Similarly, jointplot will generate a shaded joint KDE, along with the marginal KDEs of the two variables.


In [ ]:
with sns.axes_style('white'):
    sns.jointplot("age", "twstrs", cdystonia16, kind='kde');

To explore correlations among several variables, the pairplot function generates pairwise plots, along with histograms along the diagonal, and a fair bit of customization.


In [ ]:
titanic = titanic[titanic.age.notnull() & titanic.fare.notnull()]

In [ ]:
sns.pairplot(titanic, vars=['age', 'fare', 'pclass', 'sibsp'], hue='survived', palette="muted", markers='+')

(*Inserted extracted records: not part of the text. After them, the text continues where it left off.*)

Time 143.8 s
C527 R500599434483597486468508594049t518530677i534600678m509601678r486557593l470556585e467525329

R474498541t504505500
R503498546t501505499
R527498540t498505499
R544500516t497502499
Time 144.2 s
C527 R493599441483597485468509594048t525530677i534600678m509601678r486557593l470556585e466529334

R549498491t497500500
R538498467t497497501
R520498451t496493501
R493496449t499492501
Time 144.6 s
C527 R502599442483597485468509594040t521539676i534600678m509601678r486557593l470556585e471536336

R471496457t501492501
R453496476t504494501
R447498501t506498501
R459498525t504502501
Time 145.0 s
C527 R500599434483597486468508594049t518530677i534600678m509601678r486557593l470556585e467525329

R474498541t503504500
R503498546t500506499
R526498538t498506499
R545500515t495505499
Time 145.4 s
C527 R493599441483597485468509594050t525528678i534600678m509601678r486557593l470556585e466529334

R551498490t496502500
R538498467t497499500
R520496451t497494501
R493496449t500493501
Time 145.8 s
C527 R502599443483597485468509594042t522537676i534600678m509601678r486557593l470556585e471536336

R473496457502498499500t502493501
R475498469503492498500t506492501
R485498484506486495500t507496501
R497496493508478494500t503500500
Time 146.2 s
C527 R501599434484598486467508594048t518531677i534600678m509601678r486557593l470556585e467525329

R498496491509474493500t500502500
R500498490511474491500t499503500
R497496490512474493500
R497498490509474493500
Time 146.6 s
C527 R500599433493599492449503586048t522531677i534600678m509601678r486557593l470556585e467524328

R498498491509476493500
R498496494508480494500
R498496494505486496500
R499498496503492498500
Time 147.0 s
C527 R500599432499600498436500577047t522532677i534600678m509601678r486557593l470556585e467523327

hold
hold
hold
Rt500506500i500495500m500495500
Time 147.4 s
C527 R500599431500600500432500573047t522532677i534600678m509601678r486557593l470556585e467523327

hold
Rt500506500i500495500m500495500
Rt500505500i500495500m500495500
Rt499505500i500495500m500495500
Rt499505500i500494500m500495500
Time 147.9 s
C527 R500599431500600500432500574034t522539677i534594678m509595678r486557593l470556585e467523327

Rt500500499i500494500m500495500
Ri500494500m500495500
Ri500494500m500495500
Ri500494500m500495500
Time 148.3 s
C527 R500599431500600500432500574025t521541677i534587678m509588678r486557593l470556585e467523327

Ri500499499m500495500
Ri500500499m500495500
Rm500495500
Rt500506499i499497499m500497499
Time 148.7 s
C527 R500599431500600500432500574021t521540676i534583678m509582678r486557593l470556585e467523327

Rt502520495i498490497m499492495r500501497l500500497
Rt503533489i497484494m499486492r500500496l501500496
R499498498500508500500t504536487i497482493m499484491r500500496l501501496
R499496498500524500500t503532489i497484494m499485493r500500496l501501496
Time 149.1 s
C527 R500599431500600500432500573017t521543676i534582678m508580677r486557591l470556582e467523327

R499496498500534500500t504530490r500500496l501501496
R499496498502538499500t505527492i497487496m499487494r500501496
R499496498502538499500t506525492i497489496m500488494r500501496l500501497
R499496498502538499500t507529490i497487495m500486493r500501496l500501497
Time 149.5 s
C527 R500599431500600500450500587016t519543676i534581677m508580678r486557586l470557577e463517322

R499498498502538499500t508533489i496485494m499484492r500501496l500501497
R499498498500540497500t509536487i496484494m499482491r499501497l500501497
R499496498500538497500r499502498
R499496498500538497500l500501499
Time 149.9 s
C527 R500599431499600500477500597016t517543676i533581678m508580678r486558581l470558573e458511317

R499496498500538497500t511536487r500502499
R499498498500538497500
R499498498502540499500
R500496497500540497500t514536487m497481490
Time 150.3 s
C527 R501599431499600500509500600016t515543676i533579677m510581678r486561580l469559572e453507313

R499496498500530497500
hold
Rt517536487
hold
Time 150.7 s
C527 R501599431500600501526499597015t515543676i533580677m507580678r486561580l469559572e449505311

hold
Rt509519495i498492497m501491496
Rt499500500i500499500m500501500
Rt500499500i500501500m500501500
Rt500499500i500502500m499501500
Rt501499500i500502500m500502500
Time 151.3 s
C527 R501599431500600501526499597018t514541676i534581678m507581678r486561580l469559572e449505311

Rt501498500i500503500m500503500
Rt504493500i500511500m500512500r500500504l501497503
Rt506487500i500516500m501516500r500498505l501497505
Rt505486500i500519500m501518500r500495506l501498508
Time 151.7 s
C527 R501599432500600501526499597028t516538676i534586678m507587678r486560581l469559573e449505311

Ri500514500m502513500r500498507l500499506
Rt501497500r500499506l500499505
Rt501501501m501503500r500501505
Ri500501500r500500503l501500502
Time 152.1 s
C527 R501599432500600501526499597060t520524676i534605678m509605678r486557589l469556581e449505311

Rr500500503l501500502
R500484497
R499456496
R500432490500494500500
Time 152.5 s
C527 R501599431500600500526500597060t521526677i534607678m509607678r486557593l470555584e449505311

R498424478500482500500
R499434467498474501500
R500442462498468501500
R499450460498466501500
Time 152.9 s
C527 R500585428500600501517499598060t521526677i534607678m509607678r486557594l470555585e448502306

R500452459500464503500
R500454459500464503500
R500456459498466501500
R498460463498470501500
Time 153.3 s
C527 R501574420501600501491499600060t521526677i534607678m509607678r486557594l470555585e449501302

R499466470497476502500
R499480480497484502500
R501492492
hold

Another way of exploring mutliple variables simulaneously is to generate trellis plots with FacetGrid.

Let's use the titanic dataset to create a trellis plot that represents 3 variables at a time. This consists of 2 steps:

  1. Create a FacetGrid object that relates two variables in the dataset in a grid of pairwise comparisons.
  2. Add the actual plot (distplot) that will be used to visualize each comparison.

In [ ]:
g = sns.FacetGrid(titanic, col="sex", row="pclass")
g.map(sns.distplot, 'age')

Using the cervical dystonia dataset, we can simultaneously examine the relationship between age and the primary outcome variable as a function of both the treatment received and the week of the treatment by creating a scatterplot of the data, and fitting a polynomial relationship between age and twstrs:


In [ ]:
g = sns.FacetGrid(cdystonia, col="treat", row="week")
g.map(sns.regplot, 'age', 'twstrs', order=2)

References

VanderPlas, J. Data visualization with Seaborn, O'Reilly.